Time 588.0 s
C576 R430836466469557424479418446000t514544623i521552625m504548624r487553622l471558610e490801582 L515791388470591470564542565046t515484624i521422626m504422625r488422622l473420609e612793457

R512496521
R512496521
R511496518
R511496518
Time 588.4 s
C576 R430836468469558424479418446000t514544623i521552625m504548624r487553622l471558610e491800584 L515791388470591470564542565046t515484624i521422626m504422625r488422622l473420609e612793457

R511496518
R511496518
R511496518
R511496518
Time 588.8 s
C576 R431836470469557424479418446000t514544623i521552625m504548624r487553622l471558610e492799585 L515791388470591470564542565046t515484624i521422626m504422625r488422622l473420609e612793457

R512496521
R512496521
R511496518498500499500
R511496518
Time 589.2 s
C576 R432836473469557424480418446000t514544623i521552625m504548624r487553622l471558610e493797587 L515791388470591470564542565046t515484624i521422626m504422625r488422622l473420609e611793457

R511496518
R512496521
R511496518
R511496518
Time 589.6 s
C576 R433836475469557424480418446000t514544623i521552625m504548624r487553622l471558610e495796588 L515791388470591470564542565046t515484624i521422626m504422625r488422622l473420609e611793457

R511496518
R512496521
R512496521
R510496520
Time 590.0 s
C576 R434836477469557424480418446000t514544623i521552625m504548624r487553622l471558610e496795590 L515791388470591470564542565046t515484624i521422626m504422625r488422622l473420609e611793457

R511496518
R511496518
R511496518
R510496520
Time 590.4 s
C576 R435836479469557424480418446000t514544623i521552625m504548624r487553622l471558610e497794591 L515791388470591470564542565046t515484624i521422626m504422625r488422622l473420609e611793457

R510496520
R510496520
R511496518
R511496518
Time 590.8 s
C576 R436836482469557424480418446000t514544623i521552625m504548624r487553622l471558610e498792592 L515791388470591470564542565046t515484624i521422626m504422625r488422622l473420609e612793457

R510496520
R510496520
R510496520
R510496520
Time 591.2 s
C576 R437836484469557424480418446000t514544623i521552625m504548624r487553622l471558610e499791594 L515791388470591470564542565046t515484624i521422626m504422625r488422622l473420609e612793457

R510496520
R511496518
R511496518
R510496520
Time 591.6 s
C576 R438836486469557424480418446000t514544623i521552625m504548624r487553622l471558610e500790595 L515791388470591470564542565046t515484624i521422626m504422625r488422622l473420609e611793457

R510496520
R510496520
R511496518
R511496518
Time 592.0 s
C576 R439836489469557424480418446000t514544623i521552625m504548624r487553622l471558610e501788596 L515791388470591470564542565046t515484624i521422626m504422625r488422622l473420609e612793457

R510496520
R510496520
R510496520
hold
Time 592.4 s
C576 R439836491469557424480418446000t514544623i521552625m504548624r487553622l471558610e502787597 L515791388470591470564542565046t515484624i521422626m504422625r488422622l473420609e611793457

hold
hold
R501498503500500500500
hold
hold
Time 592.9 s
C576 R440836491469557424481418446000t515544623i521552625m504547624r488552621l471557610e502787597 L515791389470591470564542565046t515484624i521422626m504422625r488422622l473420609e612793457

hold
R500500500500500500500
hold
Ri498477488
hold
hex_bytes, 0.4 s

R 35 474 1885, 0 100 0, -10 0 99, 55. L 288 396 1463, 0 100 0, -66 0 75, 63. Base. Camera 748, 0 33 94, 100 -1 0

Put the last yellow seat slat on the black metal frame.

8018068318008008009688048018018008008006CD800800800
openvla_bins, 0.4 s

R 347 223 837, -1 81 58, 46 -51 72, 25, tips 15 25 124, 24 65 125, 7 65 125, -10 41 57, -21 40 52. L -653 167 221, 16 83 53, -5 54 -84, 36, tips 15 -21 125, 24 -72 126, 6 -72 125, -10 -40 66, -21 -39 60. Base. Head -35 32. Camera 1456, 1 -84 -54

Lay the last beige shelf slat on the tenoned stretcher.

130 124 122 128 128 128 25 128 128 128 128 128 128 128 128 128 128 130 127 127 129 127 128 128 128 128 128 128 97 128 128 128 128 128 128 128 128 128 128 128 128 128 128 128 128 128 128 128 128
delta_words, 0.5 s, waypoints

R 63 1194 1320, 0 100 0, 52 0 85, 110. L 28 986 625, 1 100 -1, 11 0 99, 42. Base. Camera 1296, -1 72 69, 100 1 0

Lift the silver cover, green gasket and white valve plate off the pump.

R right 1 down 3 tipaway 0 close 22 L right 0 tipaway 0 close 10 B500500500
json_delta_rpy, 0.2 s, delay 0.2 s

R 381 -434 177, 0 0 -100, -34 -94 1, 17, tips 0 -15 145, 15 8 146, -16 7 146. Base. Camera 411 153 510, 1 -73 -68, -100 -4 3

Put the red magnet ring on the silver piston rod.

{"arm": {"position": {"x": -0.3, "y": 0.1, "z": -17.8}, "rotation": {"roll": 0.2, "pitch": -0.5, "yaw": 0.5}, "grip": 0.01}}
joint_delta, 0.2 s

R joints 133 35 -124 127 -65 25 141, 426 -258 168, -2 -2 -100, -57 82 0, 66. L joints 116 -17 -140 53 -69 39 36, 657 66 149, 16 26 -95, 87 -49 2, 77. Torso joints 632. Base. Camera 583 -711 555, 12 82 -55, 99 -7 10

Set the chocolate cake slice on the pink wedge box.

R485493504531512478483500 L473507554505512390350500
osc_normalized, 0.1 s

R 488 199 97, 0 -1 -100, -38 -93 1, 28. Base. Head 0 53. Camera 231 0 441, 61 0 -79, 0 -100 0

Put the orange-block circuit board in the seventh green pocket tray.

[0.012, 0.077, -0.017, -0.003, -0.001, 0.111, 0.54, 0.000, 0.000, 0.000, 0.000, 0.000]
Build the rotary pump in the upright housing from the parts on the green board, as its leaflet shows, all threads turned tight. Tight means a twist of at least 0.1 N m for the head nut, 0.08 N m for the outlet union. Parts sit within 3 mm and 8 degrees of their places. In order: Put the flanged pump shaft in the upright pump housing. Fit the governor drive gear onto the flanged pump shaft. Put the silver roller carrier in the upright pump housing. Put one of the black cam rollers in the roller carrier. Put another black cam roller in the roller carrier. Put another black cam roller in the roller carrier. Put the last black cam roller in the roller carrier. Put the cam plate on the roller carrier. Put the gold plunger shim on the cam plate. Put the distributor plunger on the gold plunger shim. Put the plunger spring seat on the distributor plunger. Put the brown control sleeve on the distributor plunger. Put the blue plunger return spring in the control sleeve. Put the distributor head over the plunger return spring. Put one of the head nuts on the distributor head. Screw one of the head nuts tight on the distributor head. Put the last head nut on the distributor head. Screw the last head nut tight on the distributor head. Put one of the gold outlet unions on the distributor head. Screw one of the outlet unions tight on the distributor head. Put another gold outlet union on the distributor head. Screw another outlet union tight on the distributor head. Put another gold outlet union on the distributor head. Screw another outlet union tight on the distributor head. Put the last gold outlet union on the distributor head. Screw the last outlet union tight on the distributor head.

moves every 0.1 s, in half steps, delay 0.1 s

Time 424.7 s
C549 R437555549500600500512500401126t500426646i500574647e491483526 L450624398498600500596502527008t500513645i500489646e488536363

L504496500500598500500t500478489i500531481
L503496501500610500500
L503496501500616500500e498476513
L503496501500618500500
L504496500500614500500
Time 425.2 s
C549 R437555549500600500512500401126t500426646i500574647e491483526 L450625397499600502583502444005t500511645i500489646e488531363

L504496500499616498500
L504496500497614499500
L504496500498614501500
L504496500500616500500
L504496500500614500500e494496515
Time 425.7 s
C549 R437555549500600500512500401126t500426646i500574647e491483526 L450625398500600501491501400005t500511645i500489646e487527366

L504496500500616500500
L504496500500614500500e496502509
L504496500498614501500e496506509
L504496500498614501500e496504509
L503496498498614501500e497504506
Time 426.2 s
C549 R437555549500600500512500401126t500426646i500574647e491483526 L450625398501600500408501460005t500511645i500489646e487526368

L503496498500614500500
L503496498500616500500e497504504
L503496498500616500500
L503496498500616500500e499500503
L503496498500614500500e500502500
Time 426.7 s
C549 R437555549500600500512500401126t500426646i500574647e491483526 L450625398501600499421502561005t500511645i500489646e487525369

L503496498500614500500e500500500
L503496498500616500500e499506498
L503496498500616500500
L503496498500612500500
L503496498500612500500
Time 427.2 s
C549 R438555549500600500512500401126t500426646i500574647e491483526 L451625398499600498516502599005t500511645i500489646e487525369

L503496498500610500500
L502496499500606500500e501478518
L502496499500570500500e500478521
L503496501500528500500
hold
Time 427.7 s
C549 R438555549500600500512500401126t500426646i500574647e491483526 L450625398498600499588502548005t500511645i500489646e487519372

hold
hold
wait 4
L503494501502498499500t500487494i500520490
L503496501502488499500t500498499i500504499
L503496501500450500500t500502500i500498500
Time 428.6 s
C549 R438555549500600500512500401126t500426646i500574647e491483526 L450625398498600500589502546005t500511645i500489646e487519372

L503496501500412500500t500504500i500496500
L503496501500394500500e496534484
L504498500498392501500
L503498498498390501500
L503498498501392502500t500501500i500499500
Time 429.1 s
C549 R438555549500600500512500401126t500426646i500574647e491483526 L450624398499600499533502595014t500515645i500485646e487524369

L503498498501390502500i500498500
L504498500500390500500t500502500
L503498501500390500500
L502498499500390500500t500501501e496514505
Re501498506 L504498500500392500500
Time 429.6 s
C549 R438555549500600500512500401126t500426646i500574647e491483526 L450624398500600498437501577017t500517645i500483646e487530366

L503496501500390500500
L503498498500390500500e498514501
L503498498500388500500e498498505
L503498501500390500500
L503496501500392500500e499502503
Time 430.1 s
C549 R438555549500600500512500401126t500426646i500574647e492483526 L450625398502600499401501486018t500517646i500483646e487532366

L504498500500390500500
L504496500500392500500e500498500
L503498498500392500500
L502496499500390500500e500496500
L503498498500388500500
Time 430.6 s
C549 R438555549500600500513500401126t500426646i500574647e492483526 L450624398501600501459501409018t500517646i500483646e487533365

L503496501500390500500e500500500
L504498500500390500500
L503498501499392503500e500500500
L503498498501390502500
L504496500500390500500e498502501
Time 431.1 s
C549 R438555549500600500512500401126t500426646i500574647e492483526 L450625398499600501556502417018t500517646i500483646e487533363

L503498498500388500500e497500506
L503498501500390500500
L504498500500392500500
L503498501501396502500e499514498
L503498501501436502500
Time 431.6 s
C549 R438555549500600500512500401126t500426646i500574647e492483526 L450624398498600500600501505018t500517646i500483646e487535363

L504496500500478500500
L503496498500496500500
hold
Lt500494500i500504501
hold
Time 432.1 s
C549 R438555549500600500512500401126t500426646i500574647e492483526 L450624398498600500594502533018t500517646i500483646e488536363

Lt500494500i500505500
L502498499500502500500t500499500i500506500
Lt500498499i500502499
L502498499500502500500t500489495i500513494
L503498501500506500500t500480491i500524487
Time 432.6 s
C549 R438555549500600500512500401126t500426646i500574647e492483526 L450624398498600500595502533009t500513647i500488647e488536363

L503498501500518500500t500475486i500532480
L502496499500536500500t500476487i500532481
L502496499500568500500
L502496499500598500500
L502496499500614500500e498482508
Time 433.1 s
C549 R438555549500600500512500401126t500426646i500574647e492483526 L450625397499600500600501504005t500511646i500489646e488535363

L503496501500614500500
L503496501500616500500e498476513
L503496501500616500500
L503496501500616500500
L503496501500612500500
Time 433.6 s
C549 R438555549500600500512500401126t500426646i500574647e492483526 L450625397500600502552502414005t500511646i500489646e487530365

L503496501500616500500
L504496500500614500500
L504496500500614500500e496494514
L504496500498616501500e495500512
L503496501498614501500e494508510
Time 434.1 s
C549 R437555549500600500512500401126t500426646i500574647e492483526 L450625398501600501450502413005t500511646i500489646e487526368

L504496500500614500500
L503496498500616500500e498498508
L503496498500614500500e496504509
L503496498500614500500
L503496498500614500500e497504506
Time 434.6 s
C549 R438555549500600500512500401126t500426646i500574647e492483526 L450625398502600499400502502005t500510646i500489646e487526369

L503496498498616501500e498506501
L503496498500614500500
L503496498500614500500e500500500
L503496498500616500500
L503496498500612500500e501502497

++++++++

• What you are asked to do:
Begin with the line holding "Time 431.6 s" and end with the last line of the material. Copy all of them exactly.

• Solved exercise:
Time 431.6 s
C549 R438555549500600500512500401126t500426646i500574647e492483526 L450624398498600500600501505018t500517646i500483646e487535363

L504496500500478500500
L503496498500496500500
hold
Lt500494500i500504501
hold
Time 432.1 s
C549 R438555549500600500512500401126t500426646i500574647e492483526 L450624398498600500594502533018t500517646i500483646e488536363

Lt500494500i500505500
L502498499500502500500t500499500i500506500
Lt500498499i500502499
L502498499500502500500t500489495i500513494
L503498501500506500500t500480491i500524487
Time 432.6 s
C549 R438555549500600500512500401126t500426646i500574647e492483526 L450624398498600500595502533009t500513647i500488647e488536363

L503498501500518500500t500475486i500532480
L502496499500536500500t500476487i500532481
L502496499500568500500
L502496499500598500500
L502496499500614500500e498482508
Time 433.1 s
C549 R438555549500600500512500401126t500426646i500574647e492483526 L450625397499600500600501504005t500511646i500489646e488535363

L503496501500614500500
L503496501500616500500e498476513
L503496501500616500500
L503496501500616500500
L503496501500612500500
Time 433.6 s
C549 R438555549500600500512500401126t500426646i500574647e492483526 L450625397500600502552502414005t500511646i500489646e487530365

L503496501500616500500
L504496500500614500500
L504496500500614500500e496494514
L504496500498616501500e495500512
L503496501498614501500e494508510
Time 434.1 s
C549 R437555549500600500512500401126t500426646i500574647e492483526 L450625398501600501450502413005t500511646i500489646e487526368

L504496500500614500500
L503496498500616500500e498498508
L503496498500614500500e496504509
L503496498500614500500
L503496498500614500500e497504506
Time 434.6 s
C549 R438555549500600500512500401126t500426646i500574647e492483526 L450625398502600499400502502005t500510646i500489646e487526369

L503496498498616501500e498506501
L503496498500614500500
L503496498500614500500e500500500
L503496498500616500500
L503496498500612500500e501502497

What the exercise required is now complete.